Claudio Rendina su la Repubblica del 09/09/01 a pagina XIII della Cronaca di Roma., 9 settembre 2001
Nel 1849, durante la Repubblica Romana di Mazzini, Armellini e Saffi, gli artisti non ebbero più modo di lavorare su commissione papale e rimasero senza occupazione
Nel 1849, durante la Repubblica Romana di Mazzini, Armellini e Saffi, gli artisti non ebbero più modo di lavorare su commissione papale e rimasero senza occupazione. Per porre rimedio alla crisi, qualcuno ebbe l’idea di abbellire il Pincio con alcuni busti.

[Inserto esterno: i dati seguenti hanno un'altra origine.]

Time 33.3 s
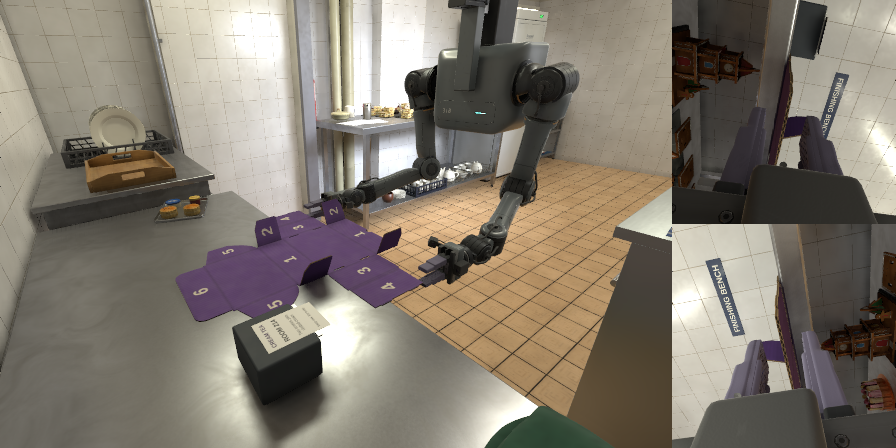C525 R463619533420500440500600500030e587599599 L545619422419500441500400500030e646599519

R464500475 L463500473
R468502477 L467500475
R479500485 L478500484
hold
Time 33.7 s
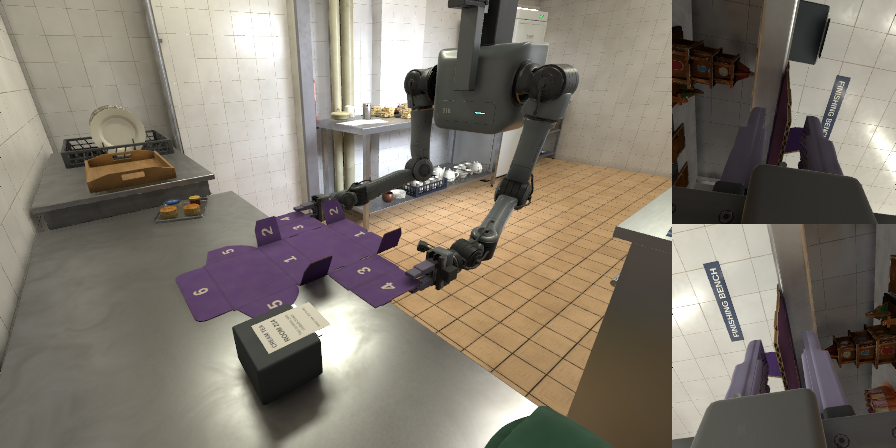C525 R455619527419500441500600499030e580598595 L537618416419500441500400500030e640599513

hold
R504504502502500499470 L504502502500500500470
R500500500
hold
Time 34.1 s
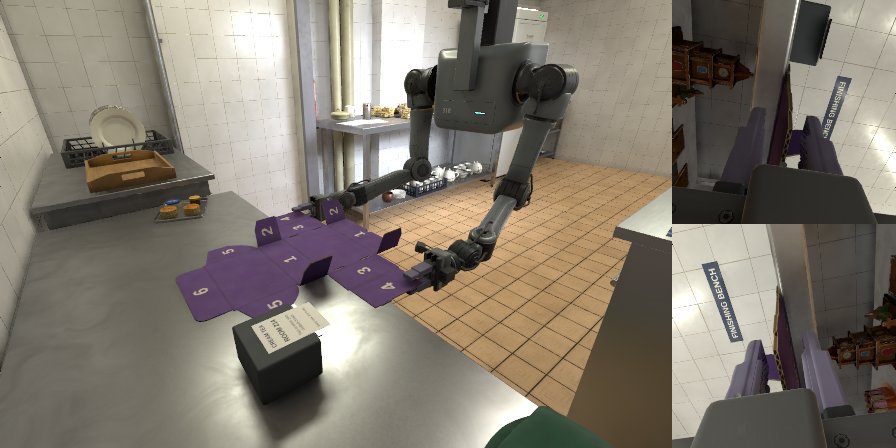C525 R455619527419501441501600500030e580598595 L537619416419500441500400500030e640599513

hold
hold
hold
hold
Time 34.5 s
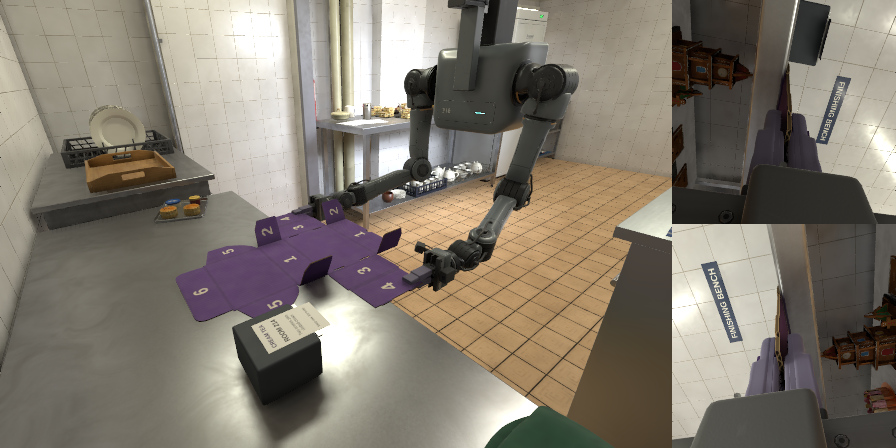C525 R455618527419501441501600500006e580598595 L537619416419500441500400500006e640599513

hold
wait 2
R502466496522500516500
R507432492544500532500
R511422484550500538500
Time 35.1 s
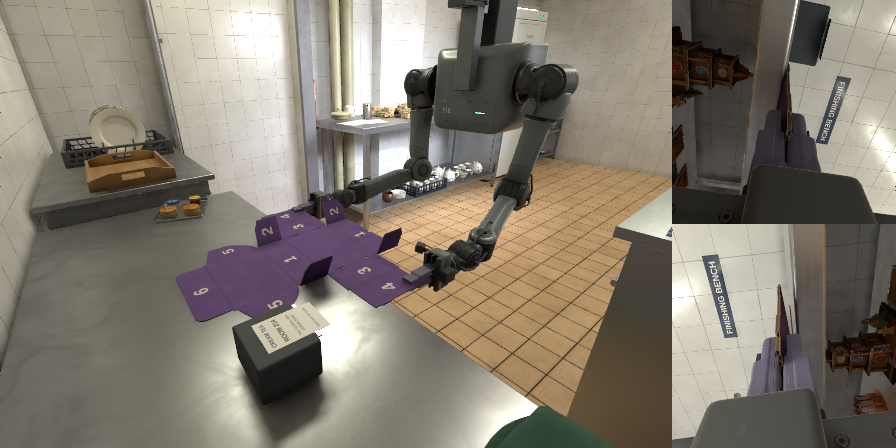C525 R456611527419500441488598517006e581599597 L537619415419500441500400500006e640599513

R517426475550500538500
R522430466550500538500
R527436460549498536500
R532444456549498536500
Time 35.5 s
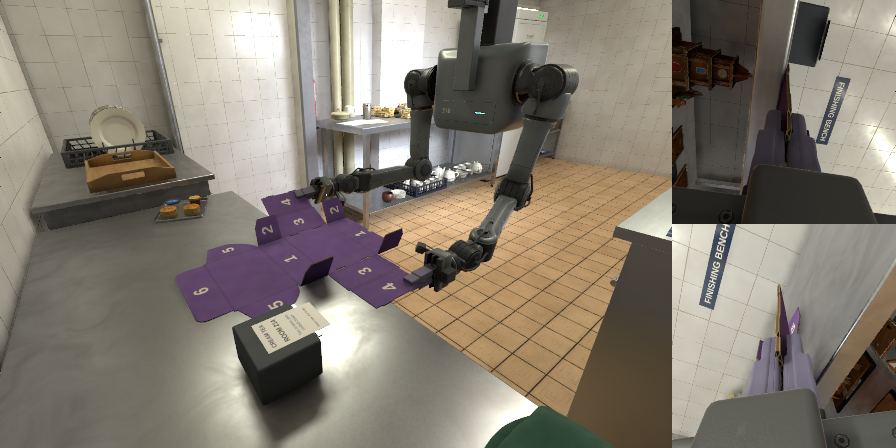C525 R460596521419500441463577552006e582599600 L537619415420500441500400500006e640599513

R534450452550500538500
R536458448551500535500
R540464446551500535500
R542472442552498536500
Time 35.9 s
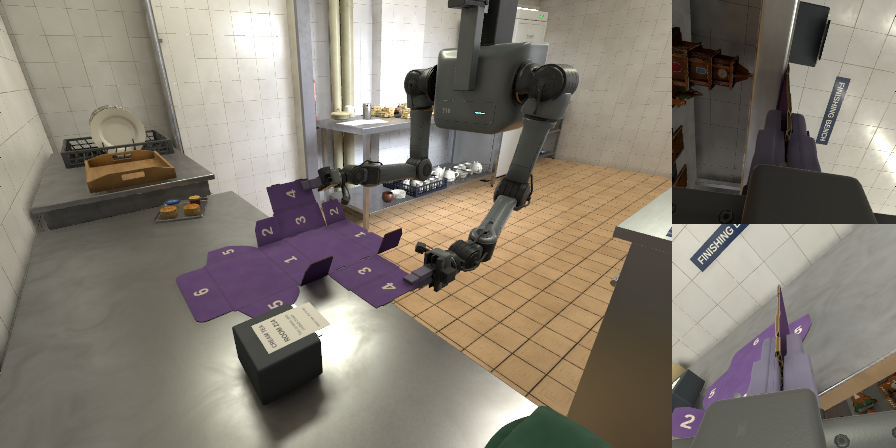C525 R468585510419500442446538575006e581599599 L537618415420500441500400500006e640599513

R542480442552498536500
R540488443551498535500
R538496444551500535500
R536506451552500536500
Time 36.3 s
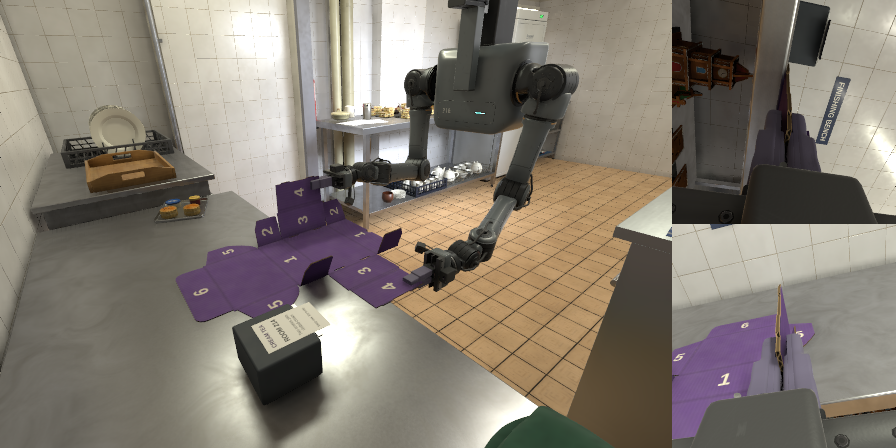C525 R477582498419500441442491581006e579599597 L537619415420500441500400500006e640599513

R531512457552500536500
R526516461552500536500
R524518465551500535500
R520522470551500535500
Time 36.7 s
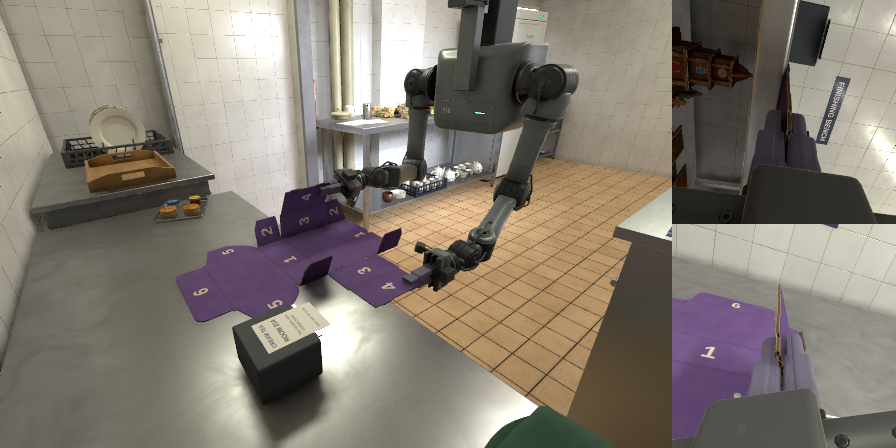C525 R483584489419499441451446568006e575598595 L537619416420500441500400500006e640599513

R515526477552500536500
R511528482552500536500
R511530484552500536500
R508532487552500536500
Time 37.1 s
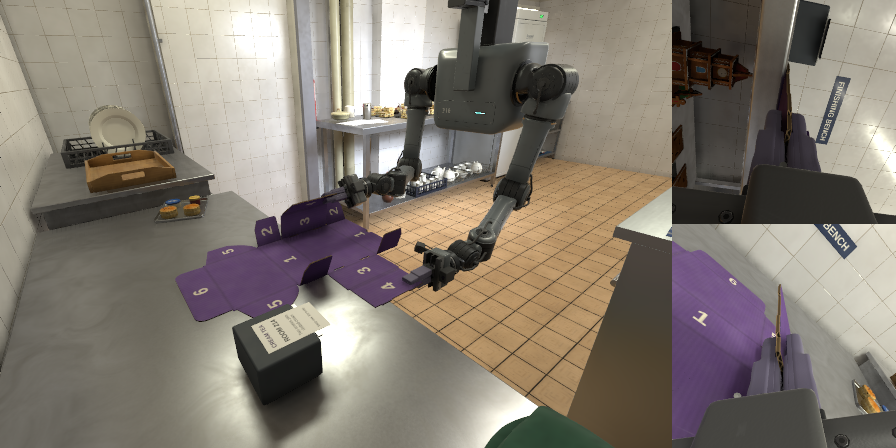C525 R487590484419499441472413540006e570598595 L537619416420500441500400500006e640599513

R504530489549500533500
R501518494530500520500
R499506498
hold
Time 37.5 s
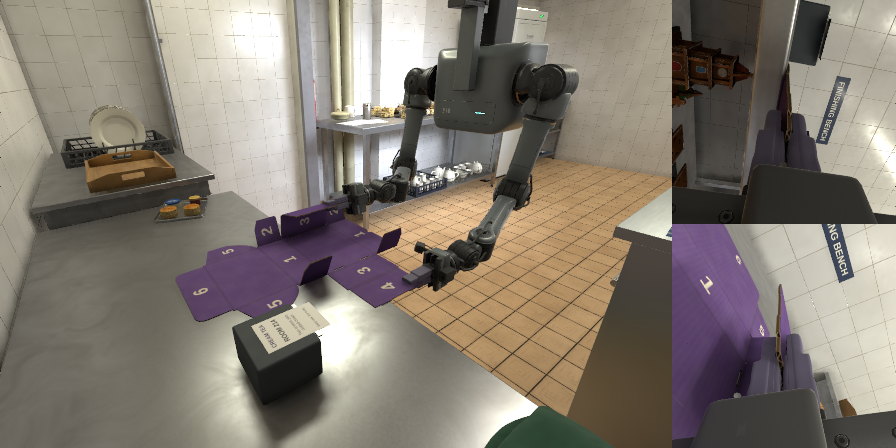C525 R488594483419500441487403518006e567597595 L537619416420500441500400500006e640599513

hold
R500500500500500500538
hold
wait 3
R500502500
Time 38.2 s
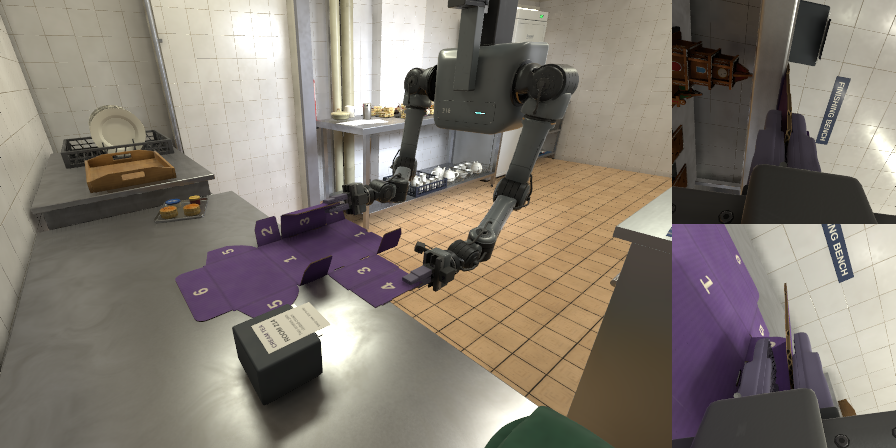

Venne stanziato un fondo di 10 mila lire: i pittori furono incaricati di copiare dai quadri i volti di personaggi famosi, gli scultori di raffigurarli nel marmo. I 52 busti realizzati, conclusasi l’esperienza repubblicana, rimasero nei magazzini del Comune. Il successivo comune pontificio ne collocò nei viali solamente alcuni: la maggior parte, come quelli di Napoleone, Leopardi e Savonarola, ebbero il veto della Commissione governativa di Stato e finirono nella Casina Valadier. Pio IX, nel giugno 1851, ordinò che i busti tornassero nella loro collocazione originale, al Pincio, esclusi quelli degli atei, degli eretici e dei rivoluzionari. Nel luglio 1857, il conte Luigi Antonelli decise che le immagini non gradite «venissero ridotte ad altre somiglianze e collocate sul posto, variate di aspetto e denominazione». I busti di Savonarola, Caio Gracco e Pietro Colletta, ritoccati dallo scultore Stocchi, diventarono rispettivamente Guido d’Arezzo, Vitruvio e Plinio Seniore; Leopardi diventò Zeusi, Machiavelli Archimede, Giovanni dalle Bande Nere Lorenzo il Magnifico e Orazio cambiò soltanto il nome per diventare il Gattamelata. Pio IX, seccato dalla presenza dell’ateo Vittorio Alfieri (quando lo vide esclamò: «Oh, guarda, hanno messo qui anche costui»), lo fece sostituire con uno di Vincenzo Monti (Alfieri fu messo di nuovo nel 1871). Rimase integro, invece, il busto dell’astronomo Angelo Secchi: ha alla base un forellino, attraverso il quale passa il meridiano di Roma.